CPC classification number: G05D1/0088 ,  G05D2201/0209

Abstract: A method for enhancing operational efficiency of a remote vehicle using a diagnostic behavior. The method comprises inputting and analyzing data received from a plurality of sensors to determine the existence of deviations from normal operation of the remote vehicle, updating parameters in a reference mobility model based on deviations from normal operation, and revising strategies to achieve an operational goal of the remote vehicle to accommodate deviations from normal operation. An embedded simulation and training system for a remote vehicle. The system comprises a software architecture installed on the operator control unit and including software routines and drivers capable of carrying out mission simulations and training.

Abstract translation: 一种使用诊断行为提高远程车辆的操作效率的方法。 该方法包括输入和分析从多个传感器接收到的数据，以确定与远程车辆的正常操作的偏差的存在，基于与正常操作的偏差来更新参考移动性模型中的参数，以及修改策略以实现操作目标 远程车辆以适应偏离正常操作。 一种用于远程车辆的嵌入式仿真和训练系统。 该系统包括安装在操作员控制单元上的软件架构，并且包括能够进行任务模拟和训练的软件程序和驱动程序。

公开(公告)号：US20120303179A1

公开(公告)日：2012-11-29

申请号：US13134009

申请日：2011-05-26

Applicant: Hagen Schempf

Inventor： Hagen Schempf

IPC: G05D1/00 ,  G06F19/00

CPC classification number: B64C39/022 ,  B25J11/002 ,  B64C27/20 ,  B64C39/024 ,  B64C2201/027 ,  B64C2201/042 ,  B64C2201/108 ,  B64C2201/127 ,  B64C2201/148 ,  F41H7/005 ,  G05D1/0038 ,  G05D1/0866 ,  G05D2201/0209

Abstract: A robot surveillance system includes a robot chassis, a drive subsystem for the chassis, a dock on the chassis, and a payout device associated with the chassis. A flying module is configured to be received in the dock and includes at least one rotor powered by a motor and a body portion including an imager. A tether is coupled to the payout device of the robot and to the flying module for allowing the flying module to climb out of the dock when powered to gain elevation for surveillance and imaging via the imager and for retracting the flying module to land on the robot and reside in the chassis dock after surveillance.
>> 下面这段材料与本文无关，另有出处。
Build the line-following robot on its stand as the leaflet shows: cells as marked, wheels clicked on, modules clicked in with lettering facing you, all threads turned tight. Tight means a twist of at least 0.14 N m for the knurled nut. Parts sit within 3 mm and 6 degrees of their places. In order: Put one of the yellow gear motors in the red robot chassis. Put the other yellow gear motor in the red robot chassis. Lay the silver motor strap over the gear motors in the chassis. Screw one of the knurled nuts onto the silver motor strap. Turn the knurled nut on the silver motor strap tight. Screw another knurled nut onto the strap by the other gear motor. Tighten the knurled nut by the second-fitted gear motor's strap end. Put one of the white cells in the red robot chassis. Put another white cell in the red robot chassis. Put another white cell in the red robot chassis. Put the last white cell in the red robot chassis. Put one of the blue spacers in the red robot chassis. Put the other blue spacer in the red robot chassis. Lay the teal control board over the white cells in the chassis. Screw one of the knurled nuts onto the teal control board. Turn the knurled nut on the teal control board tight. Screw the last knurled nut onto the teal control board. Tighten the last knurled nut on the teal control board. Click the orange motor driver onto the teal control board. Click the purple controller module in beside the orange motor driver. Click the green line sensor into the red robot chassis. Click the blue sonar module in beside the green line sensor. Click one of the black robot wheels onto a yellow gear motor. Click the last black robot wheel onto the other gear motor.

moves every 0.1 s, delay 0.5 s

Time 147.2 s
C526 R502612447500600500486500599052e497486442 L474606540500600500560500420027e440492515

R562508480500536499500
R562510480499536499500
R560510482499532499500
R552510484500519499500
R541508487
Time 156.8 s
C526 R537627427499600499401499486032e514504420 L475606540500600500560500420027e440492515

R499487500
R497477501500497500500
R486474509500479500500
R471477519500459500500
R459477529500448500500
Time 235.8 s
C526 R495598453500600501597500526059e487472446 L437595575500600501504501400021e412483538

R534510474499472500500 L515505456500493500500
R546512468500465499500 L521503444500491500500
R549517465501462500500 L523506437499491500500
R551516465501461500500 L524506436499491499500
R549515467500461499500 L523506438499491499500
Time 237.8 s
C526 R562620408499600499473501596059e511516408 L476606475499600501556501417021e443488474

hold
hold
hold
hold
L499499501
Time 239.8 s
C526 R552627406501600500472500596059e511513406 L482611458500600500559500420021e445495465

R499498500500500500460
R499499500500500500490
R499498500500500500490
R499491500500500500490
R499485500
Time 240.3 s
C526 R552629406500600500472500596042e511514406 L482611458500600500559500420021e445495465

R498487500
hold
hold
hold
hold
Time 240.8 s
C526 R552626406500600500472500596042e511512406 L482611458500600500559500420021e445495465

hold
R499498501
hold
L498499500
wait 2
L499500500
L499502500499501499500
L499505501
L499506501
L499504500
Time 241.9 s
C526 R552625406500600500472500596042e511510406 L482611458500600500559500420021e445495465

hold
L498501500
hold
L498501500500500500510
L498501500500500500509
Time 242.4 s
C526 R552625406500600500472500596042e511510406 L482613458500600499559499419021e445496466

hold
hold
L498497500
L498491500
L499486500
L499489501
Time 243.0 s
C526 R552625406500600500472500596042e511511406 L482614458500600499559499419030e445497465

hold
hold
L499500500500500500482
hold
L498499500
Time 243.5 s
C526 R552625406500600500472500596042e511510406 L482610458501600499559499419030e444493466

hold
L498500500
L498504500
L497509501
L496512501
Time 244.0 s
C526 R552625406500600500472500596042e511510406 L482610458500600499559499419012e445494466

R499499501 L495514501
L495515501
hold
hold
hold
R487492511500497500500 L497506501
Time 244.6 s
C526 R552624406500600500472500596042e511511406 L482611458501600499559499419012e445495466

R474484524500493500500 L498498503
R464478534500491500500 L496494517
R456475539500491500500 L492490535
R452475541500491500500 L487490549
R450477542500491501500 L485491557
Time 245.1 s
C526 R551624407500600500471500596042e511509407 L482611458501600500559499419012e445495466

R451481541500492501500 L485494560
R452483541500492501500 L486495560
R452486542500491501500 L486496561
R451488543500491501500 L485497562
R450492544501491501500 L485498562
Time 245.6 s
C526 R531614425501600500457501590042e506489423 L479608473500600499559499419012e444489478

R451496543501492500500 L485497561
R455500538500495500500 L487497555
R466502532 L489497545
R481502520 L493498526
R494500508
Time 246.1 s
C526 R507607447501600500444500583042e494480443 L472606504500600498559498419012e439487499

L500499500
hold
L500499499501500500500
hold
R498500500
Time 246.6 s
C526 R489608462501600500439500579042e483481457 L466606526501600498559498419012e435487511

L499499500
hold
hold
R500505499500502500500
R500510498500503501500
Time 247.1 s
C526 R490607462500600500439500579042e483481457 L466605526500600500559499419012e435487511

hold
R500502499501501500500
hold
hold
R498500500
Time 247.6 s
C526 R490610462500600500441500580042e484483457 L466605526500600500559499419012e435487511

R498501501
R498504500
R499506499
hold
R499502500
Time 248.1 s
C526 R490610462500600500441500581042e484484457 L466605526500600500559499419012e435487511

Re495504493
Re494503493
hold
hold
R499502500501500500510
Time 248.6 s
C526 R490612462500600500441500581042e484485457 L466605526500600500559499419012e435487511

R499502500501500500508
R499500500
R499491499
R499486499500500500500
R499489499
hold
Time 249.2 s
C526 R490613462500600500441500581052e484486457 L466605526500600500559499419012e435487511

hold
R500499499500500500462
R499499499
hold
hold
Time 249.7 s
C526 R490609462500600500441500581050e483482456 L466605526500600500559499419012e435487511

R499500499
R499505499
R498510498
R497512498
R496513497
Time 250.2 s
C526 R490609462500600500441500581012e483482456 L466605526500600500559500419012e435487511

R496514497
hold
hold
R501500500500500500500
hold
Abstract translation: 机器人监视系统包括机器人底盘，用于机箱的驱动子系统，底盘上的坞站以及与底盘相关联的支付设备。 飞行模块被配置为被接纳在码头中并且包括由马达供电的至少一个转子和包括成像器的主体部分。 系绳连接到机器人的支付装置和飞行模块，用于允许飞行模块在通电时获得升高以便通过成像器进行监视和成像并使飞行模块缩回到机器人上 并在监视后驻留在底盘底座。

公开(公告)号：US08271132B2

公开(公告)日：2012-09-18

申请号：US12048110

申请日：2008-03-13

Applicant: Curtis Nielsen ,  David Bruemmer ,  Douglas Few ,  Miles Walton

Inventor： Curtis Nielsen ,  David Bruemmer ,  Douglas Few ,  Miles Walton

IPC: G06F17/00 ,  G05B15/00

CPC classification number: B25J9/162 ,  B25J9/161 ,  B25J9/1666 ,  G05B2219/33051 ,  G05B2219/35472 ,  G05B2219/39212 ,  G05B2219/40442 ,  G05D1/0044 ,  G05D1/0088 ,  G05D1/024 ,  G05D1/0274 ,  G05D1/0278 ,  G05D2201/0209

Abstract: Systems, methods, and user interfaces are used for controlling a robot. An environment map and a robot designator are presented to a user. The user may place, move, and modify task designators on the environment map. The task designators indicate a position in the environment map and indicate a task for the robot to achieve. A control intermediary links task designators with robot instructions issued to the robot. The control intermediary analyzes a relative position between the task designators and the robot. The control intermediary uses the analysis to determine a task-oriented autonomy level for the robot and communicates target achievement information to the robot. The target achievement information may include instructions for directly guiding the robot if the task-oriented autonomy level indicates low robot initiative and may include instructions for directing the robot to determine a robot plan for achieving the task if the task-oriented autonomy level indicates high robot initiative.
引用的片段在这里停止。